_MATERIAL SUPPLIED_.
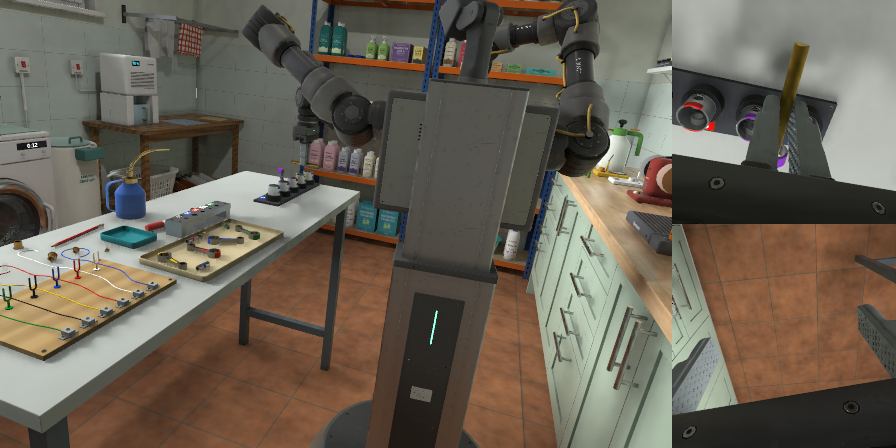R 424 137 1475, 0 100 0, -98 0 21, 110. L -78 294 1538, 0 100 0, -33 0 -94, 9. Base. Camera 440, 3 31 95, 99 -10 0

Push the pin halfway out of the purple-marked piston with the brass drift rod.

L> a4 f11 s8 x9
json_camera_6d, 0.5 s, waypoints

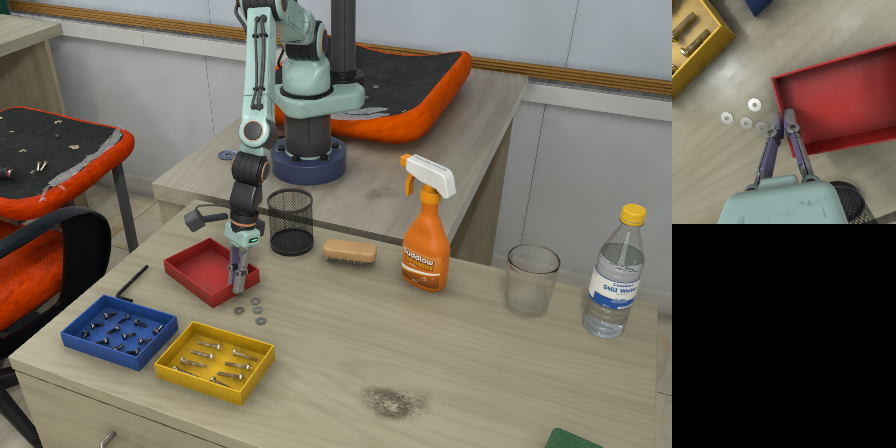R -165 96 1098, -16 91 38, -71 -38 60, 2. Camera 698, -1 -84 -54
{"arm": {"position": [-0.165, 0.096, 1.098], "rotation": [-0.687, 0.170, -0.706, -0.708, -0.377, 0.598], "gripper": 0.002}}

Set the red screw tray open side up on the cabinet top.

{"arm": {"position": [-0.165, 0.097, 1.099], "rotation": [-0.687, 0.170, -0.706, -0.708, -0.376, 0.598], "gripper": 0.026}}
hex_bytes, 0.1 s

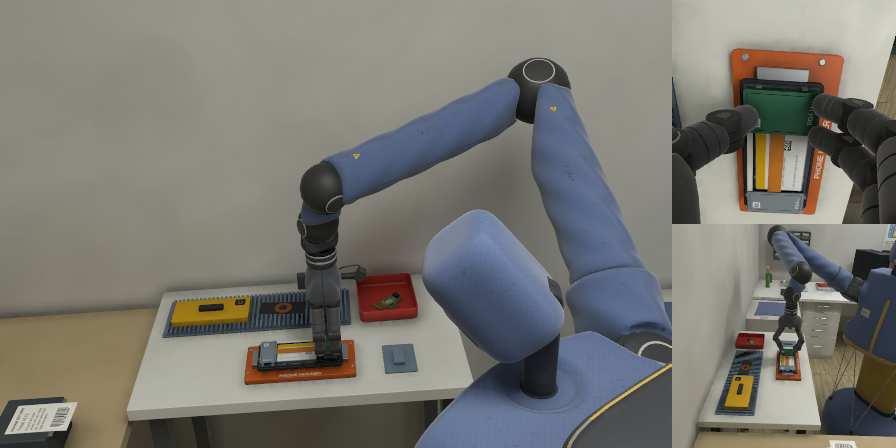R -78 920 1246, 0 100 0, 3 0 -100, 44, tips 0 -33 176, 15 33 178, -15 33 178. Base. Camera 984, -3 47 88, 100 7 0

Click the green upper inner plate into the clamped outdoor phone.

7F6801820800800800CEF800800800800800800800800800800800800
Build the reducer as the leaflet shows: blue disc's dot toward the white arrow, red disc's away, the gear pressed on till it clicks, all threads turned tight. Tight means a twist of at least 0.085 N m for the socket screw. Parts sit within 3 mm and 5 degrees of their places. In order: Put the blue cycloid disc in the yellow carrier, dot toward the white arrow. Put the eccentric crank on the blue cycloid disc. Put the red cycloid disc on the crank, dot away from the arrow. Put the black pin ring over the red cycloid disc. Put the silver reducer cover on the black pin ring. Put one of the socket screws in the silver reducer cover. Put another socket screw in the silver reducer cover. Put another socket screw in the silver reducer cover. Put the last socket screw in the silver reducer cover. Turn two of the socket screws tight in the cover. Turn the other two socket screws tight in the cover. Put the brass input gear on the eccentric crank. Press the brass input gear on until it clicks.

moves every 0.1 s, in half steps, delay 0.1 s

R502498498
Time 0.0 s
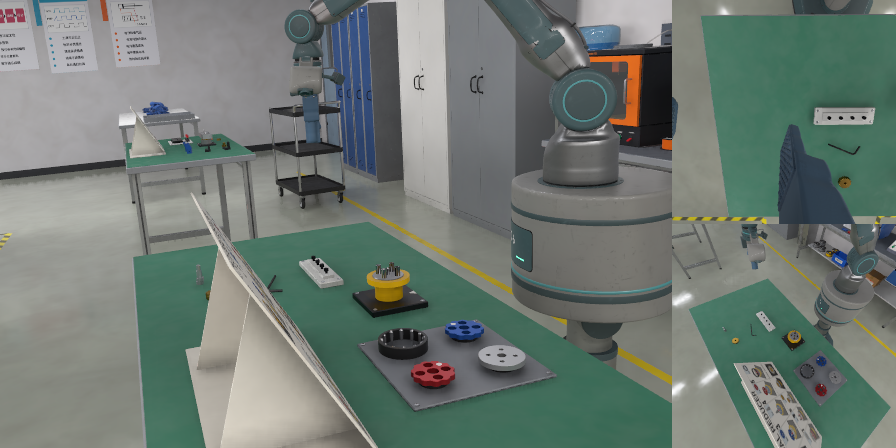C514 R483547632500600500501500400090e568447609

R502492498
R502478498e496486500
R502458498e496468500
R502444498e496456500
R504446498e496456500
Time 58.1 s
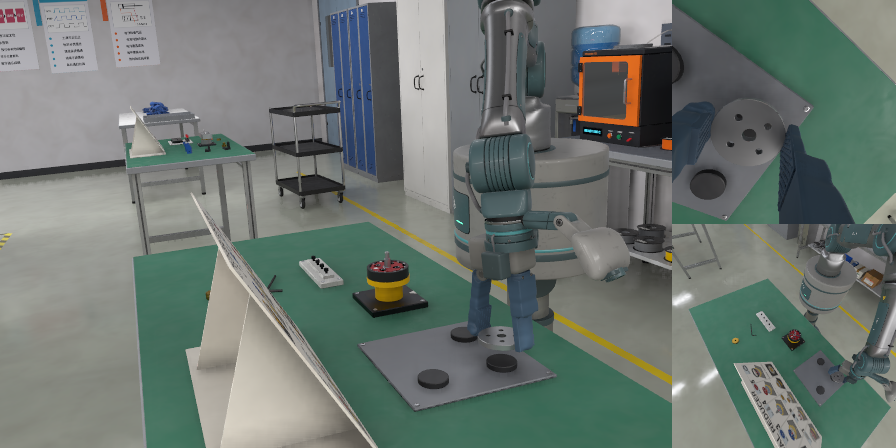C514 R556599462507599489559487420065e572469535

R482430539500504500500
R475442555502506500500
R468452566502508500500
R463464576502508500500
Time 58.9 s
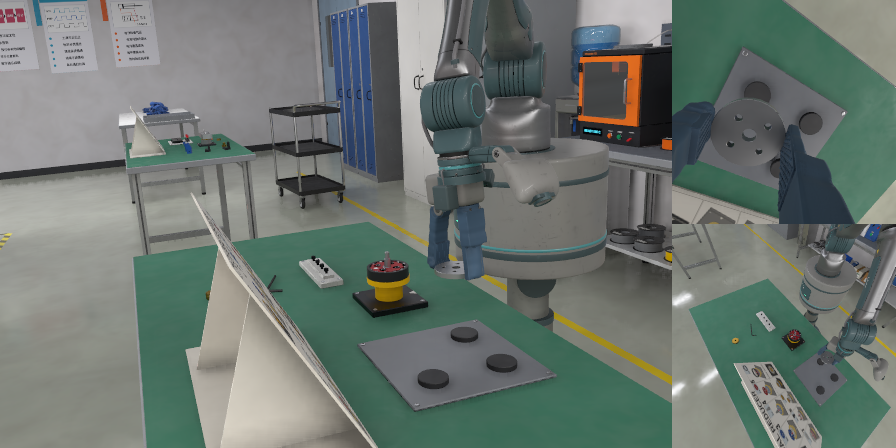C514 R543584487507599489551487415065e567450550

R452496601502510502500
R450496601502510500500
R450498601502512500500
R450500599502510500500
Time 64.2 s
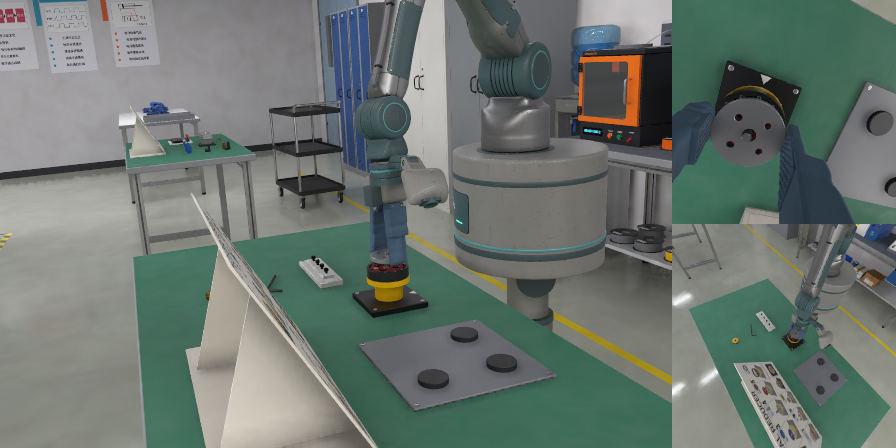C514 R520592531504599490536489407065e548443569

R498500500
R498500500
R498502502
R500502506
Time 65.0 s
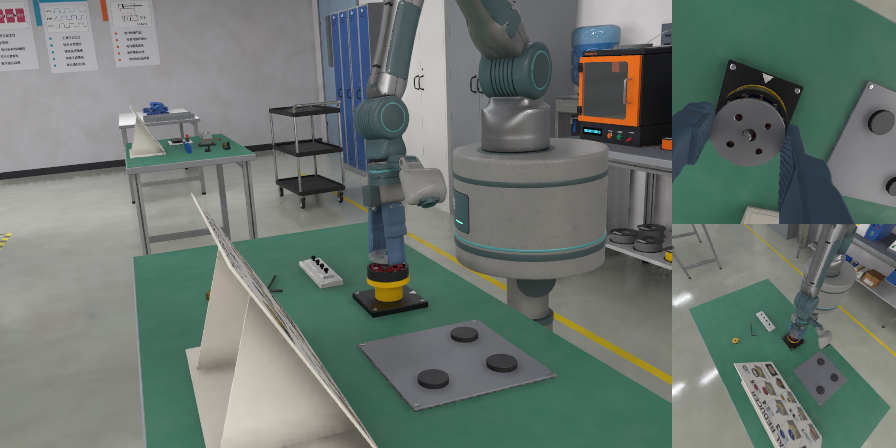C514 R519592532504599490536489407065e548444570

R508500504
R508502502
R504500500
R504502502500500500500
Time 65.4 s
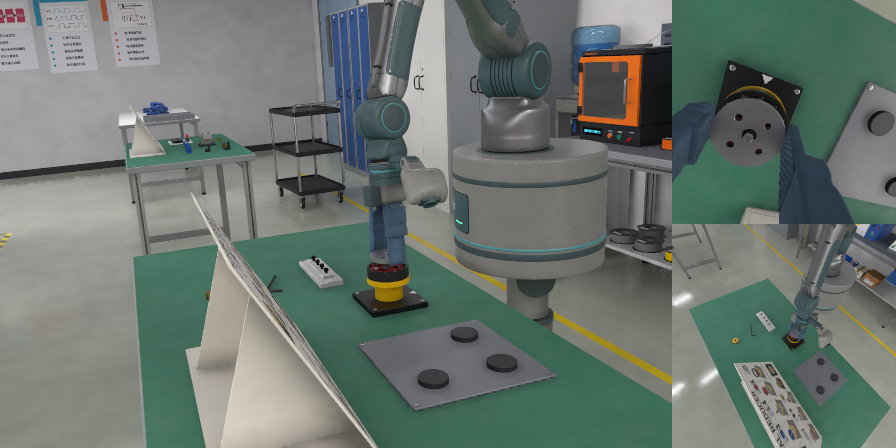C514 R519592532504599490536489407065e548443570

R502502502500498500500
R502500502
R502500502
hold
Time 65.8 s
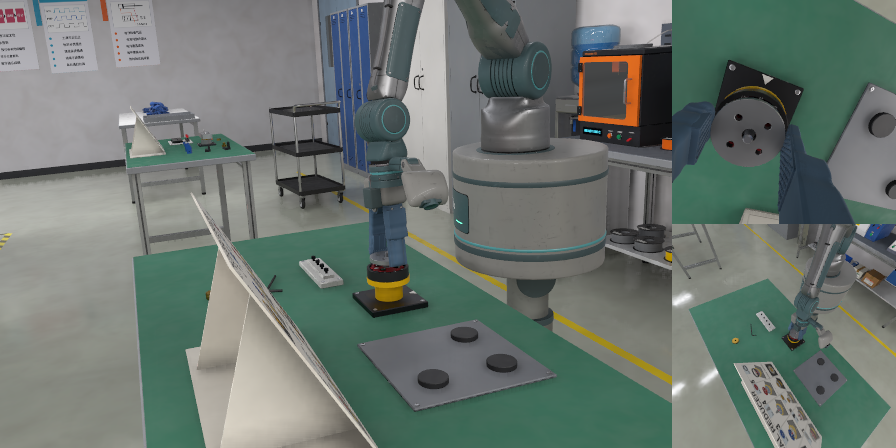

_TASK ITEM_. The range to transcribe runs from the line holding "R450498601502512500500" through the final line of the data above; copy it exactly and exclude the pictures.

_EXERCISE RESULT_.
R450498601502512500500
R450500599502510500500
Time 64.2 s
C514 R520592531504599490536489407065e548443569

R498500500
R498500500
R498502502
R500502506
Time 65.0 s
C514 R519592532504599490536489407065e548444570

R508500504
R508502502
R504500500
R504502502500500500500
Time 65.4 s
C514 R519592532504599490536489407065e548443570

R502502502500498500500
R502500502
R502500502
hold
Time 65.8 s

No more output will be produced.